Amir H. Fallah (b. 1979, Tehran, Iran) lives and works in Los Angeles, CA. Fallah has exhibited extensively in exhibitions across the United States and abroad. Selected solo exhibitions include The Fowler Museum, Los Angeles, CA; Museum of Contemporary Art in Tucson, AZ; South Dakota Art Museum, Brookings SD; Schneider Museum of Art, Ashland OR; San Diego ICA; Nerman Museum of Contemporary Art, Overland KS; Center of International Contemporary Art, Vancouver, Canada; Nazarian / Curcio, Los Angeles, CA; and Denny Dimin Gallery, New York and Hong Kong. Fallah was awarded the COLA Individual Artist Fellowship (2020), the Artadia Award (2020), the Northern Trust Purchase Prize at EXPO Chicago (2019), and the Joan Mitchell Fellowship (2015). He received his BFA at the Maryland Institute College of Art and his MFA at the University of California, Los Angeles.

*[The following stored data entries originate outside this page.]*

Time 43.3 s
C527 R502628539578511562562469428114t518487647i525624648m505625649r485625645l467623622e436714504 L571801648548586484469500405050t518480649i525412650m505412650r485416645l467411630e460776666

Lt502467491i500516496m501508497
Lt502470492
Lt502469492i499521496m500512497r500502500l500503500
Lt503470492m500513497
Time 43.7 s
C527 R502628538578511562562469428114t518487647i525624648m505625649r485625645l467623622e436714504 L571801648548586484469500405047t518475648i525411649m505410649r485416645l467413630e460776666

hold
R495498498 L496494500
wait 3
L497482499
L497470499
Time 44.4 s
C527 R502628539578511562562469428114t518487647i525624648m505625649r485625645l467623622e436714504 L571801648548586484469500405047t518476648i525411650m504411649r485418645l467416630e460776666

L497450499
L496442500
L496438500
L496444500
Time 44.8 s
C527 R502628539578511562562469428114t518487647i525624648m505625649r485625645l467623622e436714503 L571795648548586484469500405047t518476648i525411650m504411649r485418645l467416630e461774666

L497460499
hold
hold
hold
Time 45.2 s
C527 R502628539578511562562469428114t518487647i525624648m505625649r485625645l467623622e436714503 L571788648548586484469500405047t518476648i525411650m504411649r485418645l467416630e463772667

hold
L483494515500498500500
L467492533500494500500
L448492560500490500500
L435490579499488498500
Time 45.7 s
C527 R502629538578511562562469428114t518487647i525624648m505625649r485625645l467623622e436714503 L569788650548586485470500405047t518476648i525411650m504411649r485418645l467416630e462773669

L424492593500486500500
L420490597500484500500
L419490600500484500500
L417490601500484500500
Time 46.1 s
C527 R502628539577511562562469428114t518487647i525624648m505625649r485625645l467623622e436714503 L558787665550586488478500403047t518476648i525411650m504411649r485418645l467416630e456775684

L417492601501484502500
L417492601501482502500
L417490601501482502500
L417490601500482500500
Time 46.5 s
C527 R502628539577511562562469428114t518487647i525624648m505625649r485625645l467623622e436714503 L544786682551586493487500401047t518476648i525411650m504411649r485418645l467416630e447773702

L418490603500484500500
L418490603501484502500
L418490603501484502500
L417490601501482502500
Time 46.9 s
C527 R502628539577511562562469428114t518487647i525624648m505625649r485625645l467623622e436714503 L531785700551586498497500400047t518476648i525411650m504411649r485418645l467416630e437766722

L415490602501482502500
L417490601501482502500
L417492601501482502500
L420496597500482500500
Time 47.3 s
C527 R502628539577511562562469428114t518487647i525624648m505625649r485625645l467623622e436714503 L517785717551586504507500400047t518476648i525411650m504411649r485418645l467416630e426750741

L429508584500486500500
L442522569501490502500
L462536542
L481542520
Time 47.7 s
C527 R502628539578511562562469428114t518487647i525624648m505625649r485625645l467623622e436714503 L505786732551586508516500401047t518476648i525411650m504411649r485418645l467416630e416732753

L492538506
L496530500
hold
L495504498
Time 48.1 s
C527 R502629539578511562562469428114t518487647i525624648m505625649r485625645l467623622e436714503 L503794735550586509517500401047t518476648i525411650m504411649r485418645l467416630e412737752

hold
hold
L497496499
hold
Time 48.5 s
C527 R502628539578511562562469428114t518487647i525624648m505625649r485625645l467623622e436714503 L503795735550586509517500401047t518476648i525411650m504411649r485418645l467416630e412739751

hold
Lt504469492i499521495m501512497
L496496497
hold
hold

Fallah is in the permanent collection of the Los Angeles County Museum of Art, Los Angeles; de Young Museum, San Francisco; Birmingham Museum of Art, Alabama; Jorge M. Pérez Collection, Miami; Deste Foundation For Contemporary Art, Athens, Greece; McEvoy Foundation For The Arts, San Francisco; Nerman Museum, Kansas City; SMART Museum of Art at the University of Chicago; Davis Museum, Massachusetts; The Microsoft Collection, Washington; Plattsburg State Art Museum, New York; Cerritos College Public Art Collection, California; Los Angeles County Department of Arts & Culture; Schneider Museum of Art, Oregon; Crocker Art Museum, California; Pitzer College Permanent Collection, California; Lonsford Collection, Purdue University, Indiana; Van Every/Smith Galleries at Davidson College, North Carolina; Miguel Angel Capriles Collection, Caracas, Venezuela; Beth Rudin DeWoody Collection, Florida; and Salsali Private Museum, Dubai, UAE.
Willie Stewart (b. 1982, Gallatin, USA) lives and works in New Haven, CT. He received his MFA in Sculpture from Yale University in 2018, and a BFA from The Cooper Union in 2016. His work has been the subject of solo and two-person exhibitions at Morgan Presents, New York (2022); Morán Morán, Los Angeles, CA (2023, 2019); Nicelle Beauchene Gallery, New York (2023, 2021); and Pioneer Works, Brooklyn, NY, with Brent Stewart (2017). Stewart completed residencies at Pioneer Works (2016), and Skowhegan School of Painting and Sculpture (2014).
Stewart is in the permanent collection of the Crystal Bridges Museum of American Art, Bentonville, AR; Park House, Dallas, TX; Beth Rudin DeWoody's Bunker, West Palm Beach, FL; J.P. Morgan Chase Collection, New York, NY; Soho House, Nashville, TN; The Majudia Collection, Arsenal Contemporary, Montreal, Canada; and Zuzeum Art Centre, Riga, Latvia.